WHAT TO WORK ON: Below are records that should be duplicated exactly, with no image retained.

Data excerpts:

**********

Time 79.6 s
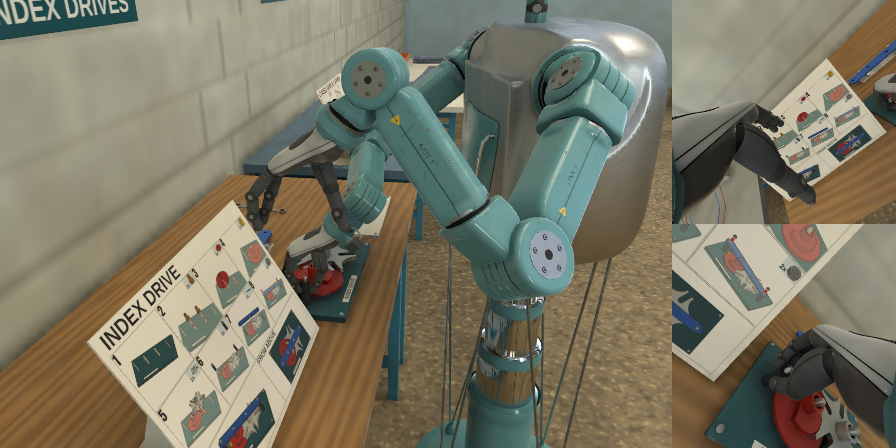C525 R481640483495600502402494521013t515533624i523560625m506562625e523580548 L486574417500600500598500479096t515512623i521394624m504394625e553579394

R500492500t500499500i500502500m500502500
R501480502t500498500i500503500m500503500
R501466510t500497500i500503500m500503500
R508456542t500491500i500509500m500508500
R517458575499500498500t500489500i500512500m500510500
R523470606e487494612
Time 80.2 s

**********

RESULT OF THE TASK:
Time 79.6 s
C525 R481640483495600502402494521013t515533624i523560625m506562625e523580548 L486574417500600500598500479096t515512623i521394624m504394625e553579394

R500492500t500499500i500502500m500502500
R501480502t500498500i500503500m500503500
R501466510t500497500i500503500m500503500
R508456542t500491500i500509500m500508500
R517458575499500498500t500489500i500512500m500510500
R523470606e487494612
Time 80.2 s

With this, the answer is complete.